The archaeological mystery in the ruins of a Southwestern pueblo
Imagine you lived early in the 14th century, in what we now call New Mexico. Long before Europeans ever set foot here, you might have made your home among sparse pinyon pine and fragrant juniper, in a landscape cut by a maze of dusty arroyos. Imagine gathering corn, drying it on your rooftop and stockpiling it in a storeroom built from earth and timber. You would have relied on this harvest to survive lean times. What would make you burn the whole thing down?
That’s the mystery facing archaeologists at the aptly named Burnt Corn Pueblo, south of Santa Fe. To the untrained eye, it doesn’t look like much: a few low mounds, some shards of stone and pottery, and chunks of charcoal scattered on the ground. But for James Snead, a professor at California State University, Northridge, the site holds clues about what life was like here more than 700 years ago.
Snead was captivated by the ruins of the pueblo from the first time he saw it, back in 1999. “There are thousands and thousands of archaeological sites in Northern New Mexico, but this one grabbed me,” he recalls. “Right away the burnt corn scattered on the ground indicated something out of the ordinary.”
Snead collected pieces of burned wood—the remnants of roof supports on adobe dwellings—and sent samples to the University of Arizona. Using tree-ring dating, or dendrochronology, experts were able to determine that the trees cut down to build the pueblo were felled between 1290 and 1302. The fact that the samples were all the same age indicates that the timbers were never replaced, which in turn suggests that the village was occupied for less than 20 years. Based on this evidence, Snead concluded that it was sometime between 1302 and 1310 when the village was destroyed by fire.

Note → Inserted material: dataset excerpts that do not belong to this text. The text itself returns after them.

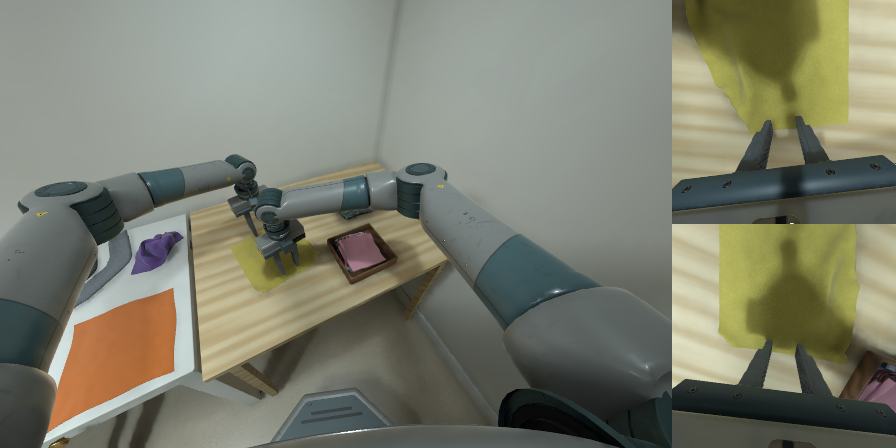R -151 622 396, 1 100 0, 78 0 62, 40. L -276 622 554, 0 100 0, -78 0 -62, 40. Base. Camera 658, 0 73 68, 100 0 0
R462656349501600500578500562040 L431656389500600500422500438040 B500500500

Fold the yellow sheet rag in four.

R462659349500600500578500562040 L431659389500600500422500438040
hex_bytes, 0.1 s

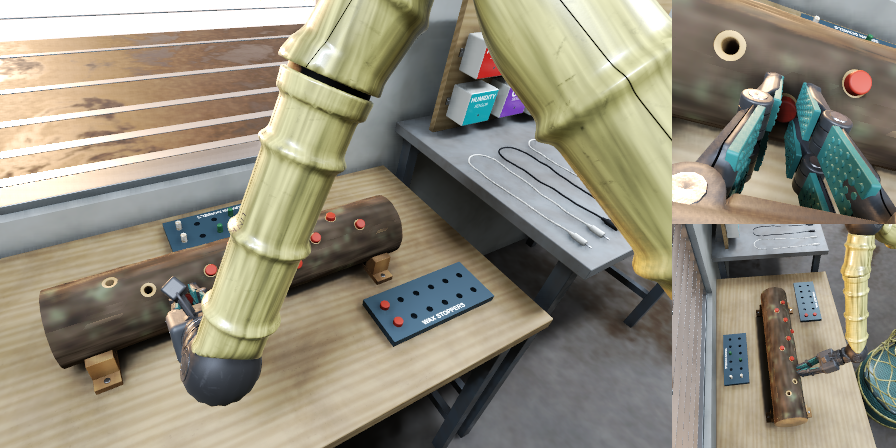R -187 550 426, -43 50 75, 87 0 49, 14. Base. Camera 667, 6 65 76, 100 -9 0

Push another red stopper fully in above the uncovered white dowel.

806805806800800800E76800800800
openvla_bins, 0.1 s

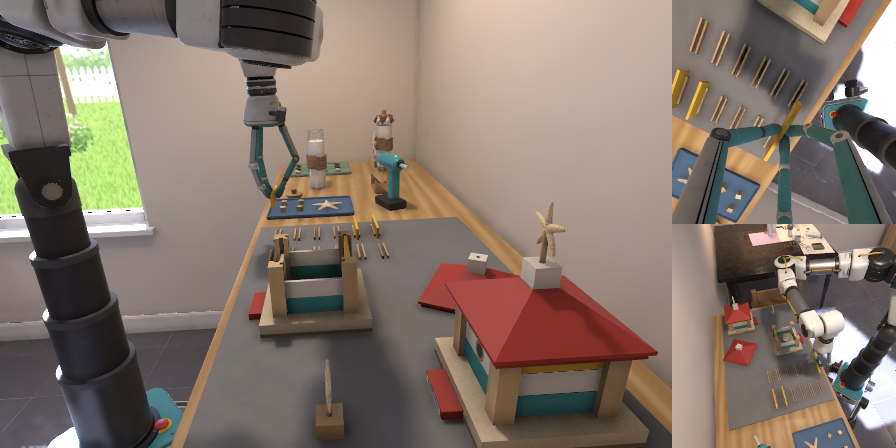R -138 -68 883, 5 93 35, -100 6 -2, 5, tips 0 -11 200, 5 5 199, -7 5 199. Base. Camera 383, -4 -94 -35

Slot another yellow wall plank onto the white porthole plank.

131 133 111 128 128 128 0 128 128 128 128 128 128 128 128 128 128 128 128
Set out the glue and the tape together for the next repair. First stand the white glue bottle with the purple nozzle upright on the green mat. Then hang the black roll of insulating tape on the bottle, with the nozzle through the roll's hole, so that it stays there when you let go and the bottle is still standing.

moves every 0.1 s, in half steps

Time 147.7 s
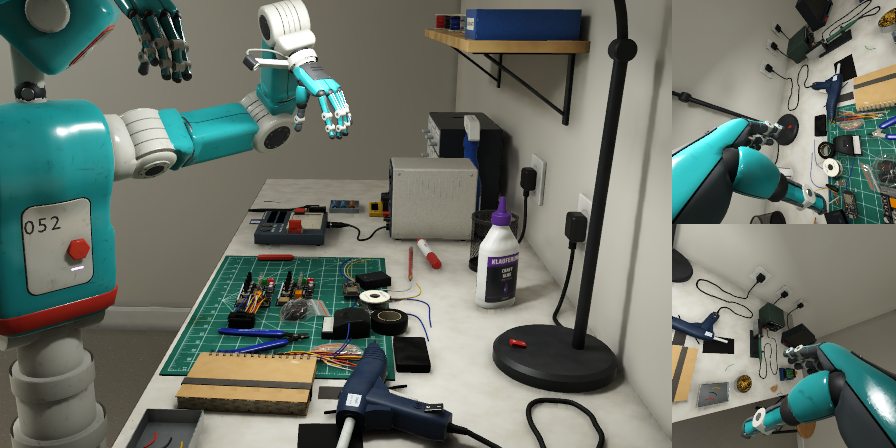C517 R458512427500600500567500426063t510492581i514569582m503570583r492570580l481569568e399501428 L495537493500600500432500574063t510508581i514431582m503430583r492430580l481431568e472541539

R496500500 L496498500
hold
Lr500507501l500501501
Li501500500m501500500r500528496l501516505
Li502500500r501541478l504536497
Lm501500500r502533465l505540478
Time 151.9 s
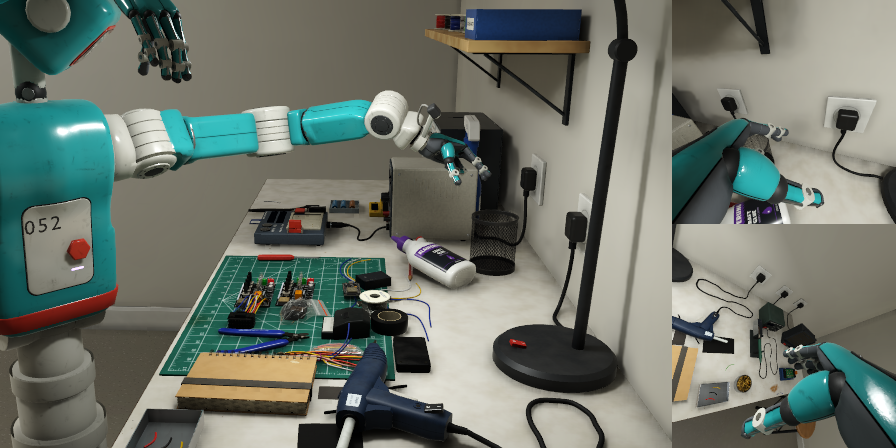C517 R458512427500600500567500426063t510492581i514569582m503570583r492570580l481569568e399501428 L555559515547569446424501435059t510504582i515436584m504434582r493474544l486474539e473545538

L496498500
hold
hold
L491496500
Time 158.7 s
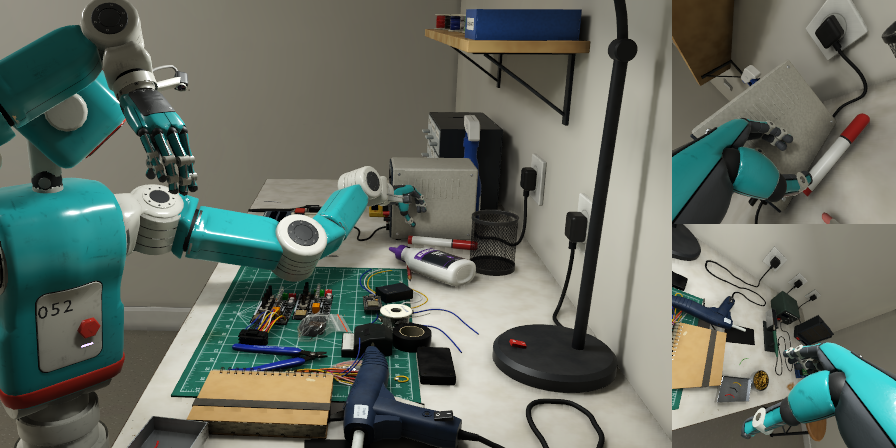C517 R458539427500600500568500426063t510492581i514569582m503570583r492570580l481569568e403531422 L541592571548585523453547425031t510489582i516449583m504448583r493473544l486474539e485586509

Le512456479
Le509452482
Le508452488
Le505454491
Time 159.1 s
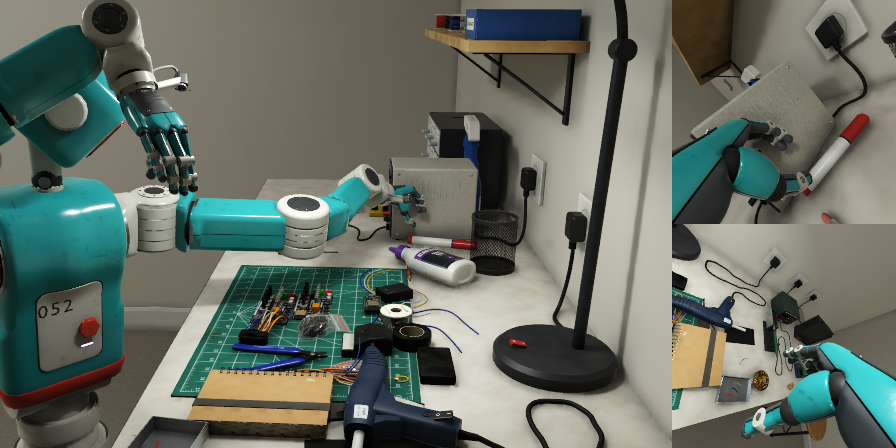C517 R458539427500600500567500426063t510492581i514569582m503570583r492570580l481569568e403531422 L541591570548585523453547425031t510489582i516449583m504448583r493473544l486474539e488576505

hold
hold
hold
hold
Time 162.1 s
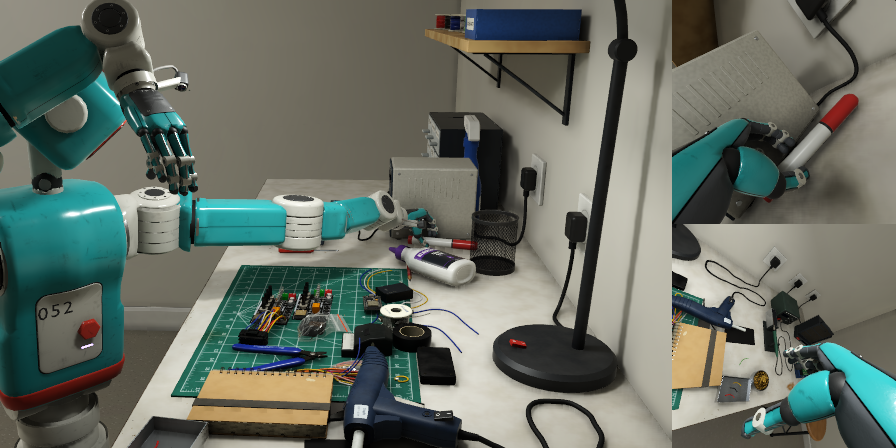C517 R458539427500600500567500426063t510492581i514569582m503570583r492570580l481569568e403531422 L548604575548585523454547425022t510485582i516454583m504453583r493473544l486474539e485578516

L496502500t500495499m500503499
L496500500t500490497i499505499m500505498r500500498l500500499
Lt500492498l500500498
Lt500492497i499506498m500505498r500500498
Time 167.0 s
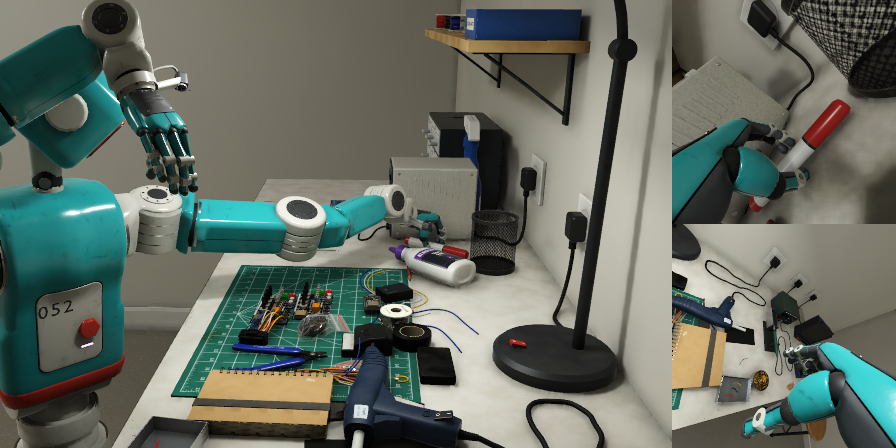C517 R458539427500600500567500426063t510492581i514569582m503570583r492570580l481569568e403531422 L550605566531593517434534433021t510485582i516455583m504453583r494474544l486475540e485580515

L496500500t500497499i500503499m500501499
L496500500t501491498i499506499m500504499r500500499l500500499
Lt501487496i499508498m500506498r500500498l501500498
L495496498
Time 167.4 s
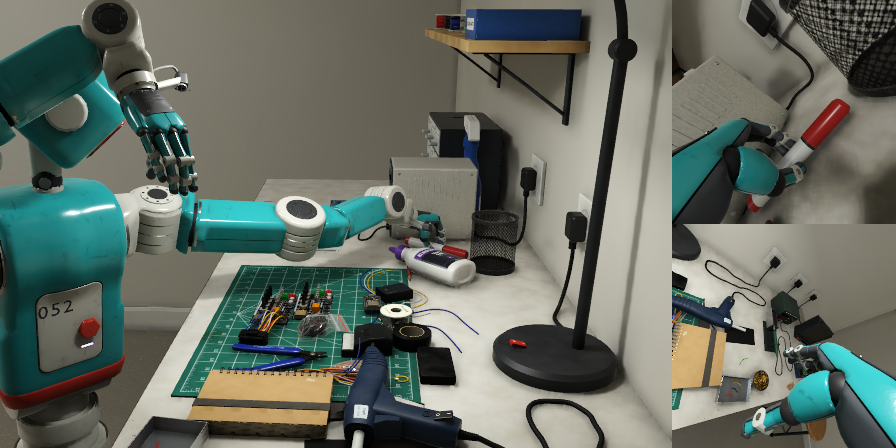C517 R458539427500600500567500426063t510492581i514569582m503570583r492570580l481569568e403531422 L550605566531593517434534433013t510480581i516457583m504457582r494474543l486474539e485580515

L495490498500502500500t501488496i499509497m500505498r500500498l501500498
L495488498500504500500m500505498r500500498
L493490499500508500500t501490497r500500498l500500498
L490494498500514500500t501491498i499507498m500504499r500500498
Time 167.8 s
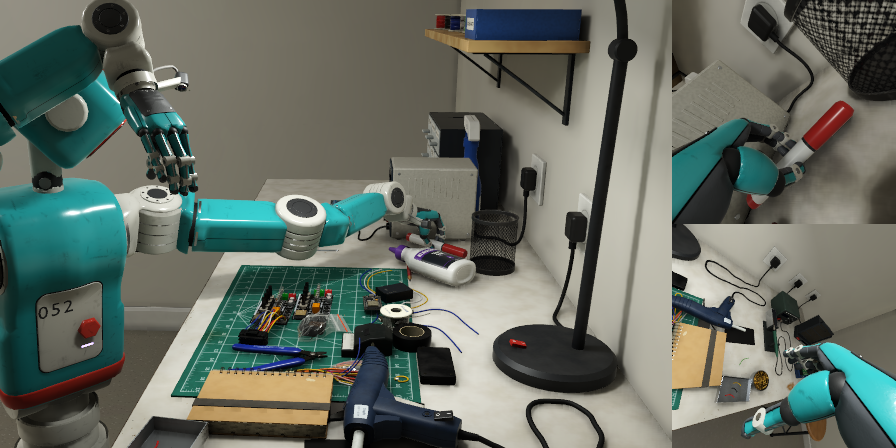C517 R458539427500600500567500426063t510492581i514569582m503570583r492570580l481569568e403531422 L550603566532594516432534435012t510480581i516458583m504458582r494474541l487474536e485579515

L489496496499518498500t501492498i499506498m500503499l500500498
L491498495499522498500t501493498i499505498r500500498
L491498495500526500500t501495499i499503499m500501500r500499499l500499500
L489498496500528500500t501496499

“We think it burned in autumn,” Snead adds, “because the corn we found was still green enough to bubble a bit, but dry enough to burn. In archaeology, that’s incredibly precise. You do not get any better than that.”
Dendrochronology can tell archaeologists when the pueblo burned, but it can’t tell them why.
Wildfire is a possibility, but Snead thinks it’s unlikely. The area near the village would have been stripped of fuel by people gathering firewood. Plus, archaeologists have built and burned replica pueblos—and they’re actually pretty hard to destroy. “For the roofs to burn like they did here, you’d probably have to light them from the inside,” Snead says. “So it seems likelier that this village was burned intentionally,”
Was it an act of war? Petroglyphs in the area depict violence, weaponry, and shields. But other indications of a battle are absent. “The site has a neatness to it,” Snead says. “The fireplaces had been sealed up. Storerooms were empty. It’s possible—and again, every bit of this is arguable, but it’s possible—that the people of Burnt Corn did this deliberately.”
“Whether it was open warfare or not, this seems to have been a stressful time,” says Snead. “In some interpretations of a traditional Pueblo worldview, if bad things were happening—strife, drought, you name it—a change was needed. The people who lived here might have decided to decommission their village and start over elsewhere.”
Snead says he favors this explanation, but, “if you ask ten archaeologists about this, you’ll find five who disagree with you.” More interesting than the answer, to Snead, is the opportunity—rare, in the field of archaeology—to question a single moment in time.
Another turning point in the long history of the Burnt Corn Pueblo history came this year, when The Trust for Public Land helped transfer an unprotected portion of the site to the Bureau of Land Management. Widely supported by pueblo tribal governments in the region, the move clears the way for future access to adjacent public land for hikers, bikers, and horseback riders from the growing Santa Fe metro. A watch group made up of volunteers and retired archaeologists will work to keep the site secure.
“Sites like this are vulnerable,” Snead says. “All it takes is someone with 15 minutes and a shovel to do tremendous damage to sites like this that help us understand the past. Public ownership, management, and protections tend to be a pretty good solution for caring for our archaeological resources.”